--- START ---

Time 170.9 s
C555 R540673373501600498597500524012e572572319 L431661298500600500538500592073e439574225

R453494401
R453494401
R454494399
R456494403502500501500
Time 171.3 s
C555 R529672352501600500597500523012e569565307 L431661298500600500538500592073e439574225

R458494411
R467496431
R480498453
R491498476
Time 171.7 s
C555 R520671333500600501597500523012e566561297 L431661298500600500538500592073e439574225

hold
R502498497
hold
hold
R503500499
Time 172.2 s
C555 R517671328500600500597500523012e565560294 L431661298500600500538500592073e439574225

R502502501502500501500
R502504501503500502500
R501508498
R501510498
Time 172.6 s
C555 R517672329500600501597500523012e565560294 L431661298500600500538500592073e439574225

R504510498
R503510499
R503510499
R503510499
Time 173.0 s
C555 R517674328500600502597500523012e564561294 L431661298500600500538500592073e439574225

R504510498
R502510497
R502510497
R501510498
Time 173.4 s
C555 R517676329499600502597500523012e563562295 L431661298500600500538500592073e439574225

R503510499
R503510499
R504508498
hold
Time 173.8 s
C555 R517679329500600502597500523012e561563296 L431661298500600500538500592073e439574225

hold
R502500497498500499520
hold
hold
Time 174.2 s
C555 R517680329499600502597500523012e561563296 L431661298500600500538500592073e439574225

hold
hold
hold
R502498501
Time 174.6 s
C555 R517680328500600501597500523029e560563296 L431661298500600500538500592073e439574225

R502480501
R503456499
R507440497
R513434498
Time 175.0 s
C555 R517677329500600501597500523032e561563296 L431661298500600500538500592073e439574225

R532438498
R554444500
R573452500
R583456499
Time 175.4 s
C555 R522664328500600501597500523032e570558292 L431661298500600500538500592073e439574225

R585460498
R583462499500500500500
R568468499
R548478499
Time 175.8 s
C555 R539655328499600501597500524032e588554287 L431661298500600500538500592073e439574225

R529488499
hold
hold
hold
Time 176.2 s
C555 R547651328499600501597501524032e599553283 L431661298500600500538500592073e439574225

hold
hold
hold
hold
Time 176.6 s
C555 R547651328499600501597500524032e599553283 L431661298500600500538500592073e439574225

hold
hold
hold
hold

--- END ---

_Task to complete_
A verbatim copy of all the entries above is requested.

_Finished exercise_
Time 170.9 s
C555 R540673373501600498597500524012e572572319 L431661298500600500538500592073e439574225

R453494401
R453494401
R454494399
R456494403502500501500
Time 171.3 s
C555 R529672352501600500597500523012e569565307 L431661298500600500538500592073e439574225

R458494411
R467496431
R480498453
R491498476
Time 171.7 s
C555 R520671333500600501597500523012e566561297 L431661298500600500538500592073e439574225

hold
R502498497
hold
hold
R503500499
Time 172.2 s
C555 R517671328500600500597500523012e565560294 L431661298500600500538500592073e439574225

R502502501502500501500
R502504501503500502500
R501508498
R501510498
Time 172.6 s
C555 R517672329500600501597500523012e565560294 L431661298500600500538500592073e439574225

R504510498
R503510499
R503510499
R503510499
Time 173.0 s
C555 R517674328500600502597500523012e564561294 L431661298500600500538500592073e439574225

R504510498
R502510497
R502510497
R501510498
Time 173.4 s
C555 R517676329499600502597500523012e563562295 L431661298500600500538500592073e439574225

R503510499
R503510499
R504508498
hold
Time 173.8 s
C555 R517679329500600502597500523012e561563296 L431661298500600500538500592073e439574225

hold
R502500497498500499520
hold
hold
Time 174.2 s
C555 R517680329499600502597500523012e561563296 L431661298500600500538500592073e439574225

hold
hold
hold
R502498501
Time 174.6 s
C555 R517680328500600501597500523029e560563296 L431661298500600500538500592073e439574225

R502480501
R503456499
R507440497
R513434498
Time 175.0 s
C555 R517677329500600501597500523032e561563296 L431661298500600500538500592073e439574225

R532438498
R554444500
R573452500
R583456499
Time 175.4 s
C555 R522664328500600501597500523032e570558292 L431661298500600500538500592073e439574225

R585460498
R583462499500500500500
R568468499
R548478499
Time 175.8 s
C555 R539655328499600501597500524032e588554287 L431661298500600500538500592073e439574225

R529488499
hold
hold
hold
Time 176.2 s
C555 R547651328499600501597501524032e599553283 L431661298500600500538500592073e439574225

hold
hold
hold
hold
Time 176.6 s
C555 R547651328499600501597500524032e599553283 L431661298500600500538500592073e439574225

hold
hold
hold
hold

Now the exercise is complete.